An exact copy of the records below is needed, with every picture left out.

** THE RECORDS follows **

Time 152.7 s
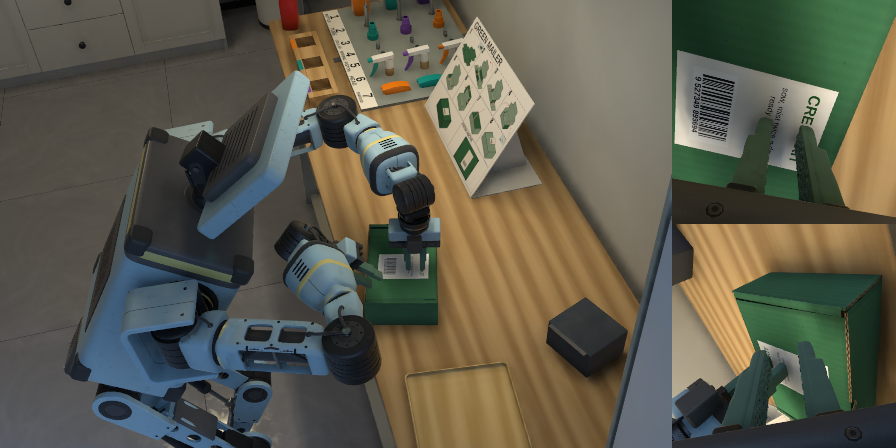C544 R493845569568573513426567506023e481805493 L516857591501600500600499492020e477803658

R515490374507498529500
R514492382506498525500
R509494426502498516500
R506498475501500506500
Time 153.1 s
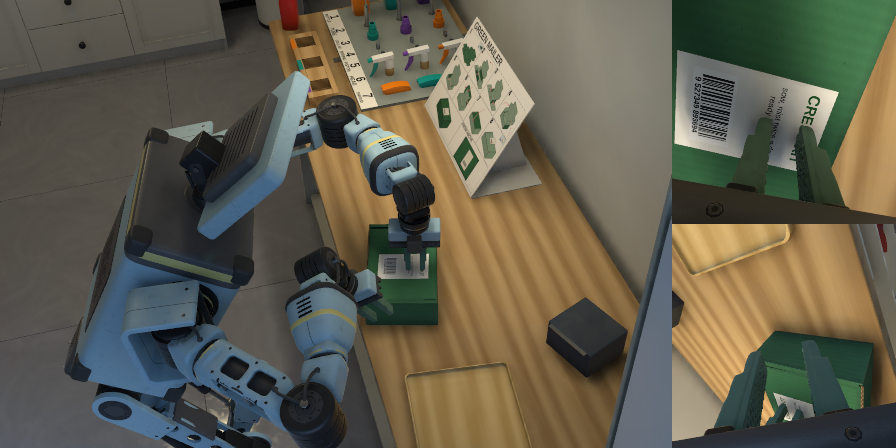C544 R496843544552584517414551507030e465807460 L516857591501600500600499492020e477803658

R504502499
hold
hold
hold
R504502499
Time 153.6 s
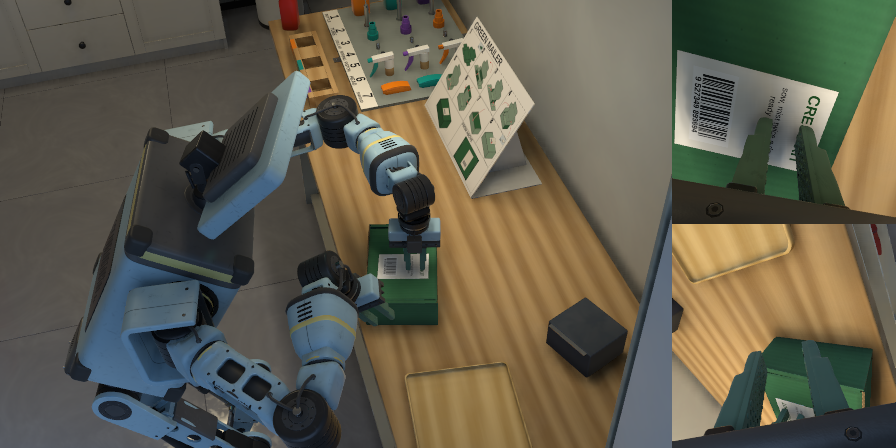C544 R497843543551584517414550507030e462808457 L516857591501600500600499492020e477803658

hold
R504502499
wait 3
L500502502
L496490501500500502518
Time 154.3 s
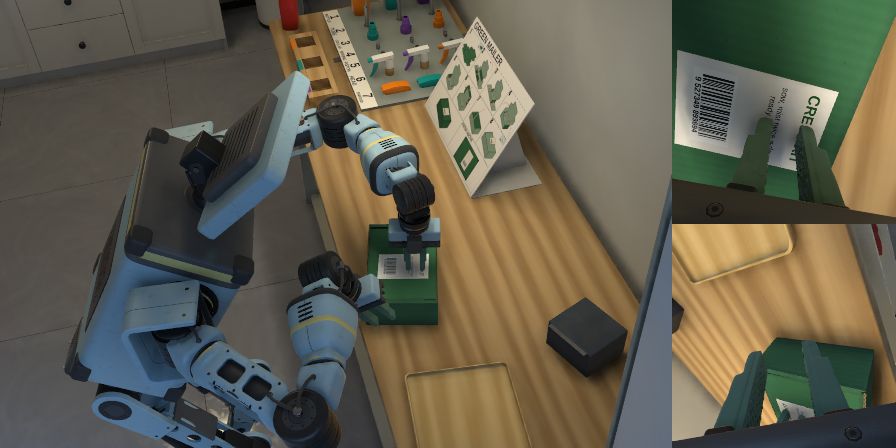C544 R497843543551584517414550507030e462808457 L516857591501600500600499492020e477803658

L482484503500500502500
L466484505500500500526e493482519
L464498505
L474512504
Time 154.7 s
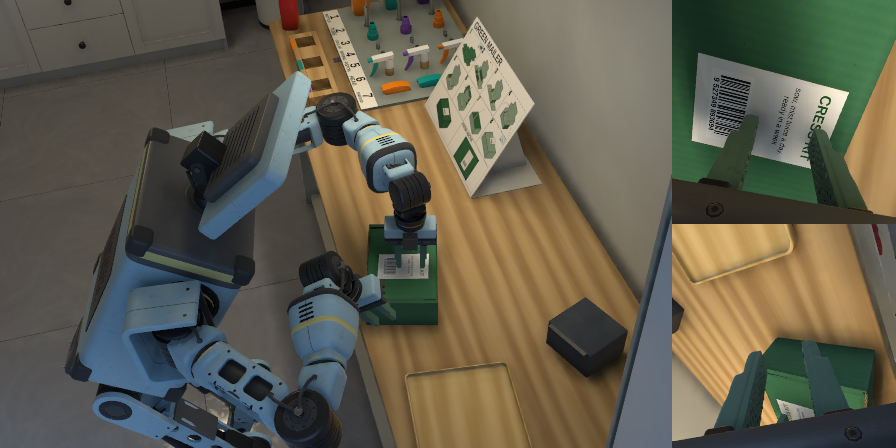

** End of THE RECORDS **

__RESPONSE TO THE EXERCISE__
Time 152.7 s
C544 R493845569568573513426567506023e481805493 L516857591501600500600499492020e477803658

R515490374507498529500
R514492382506498525500
R509494426502498516500
R506498475501500506500
Time 153.1 s
C544 R496843544552584517414551507030e465807460 L516857591501600500600499492020e477803658

R504502499
hold
hold
hold
R504502499
Time 153.6 s
C544 R497843543551584517414550507030e462808457 L516857591501600500600499492020e477803658

hold
R504502499
wait 3
L500502502
L496490501500500502518
Time 154.3 s
C544 R497843543551584517414550507030e462808457 L516857591501600500600499492020e477803658

L482484503500500502500
L466484505500500500526e493482519
L464498505
L474512504
Time 154.7 s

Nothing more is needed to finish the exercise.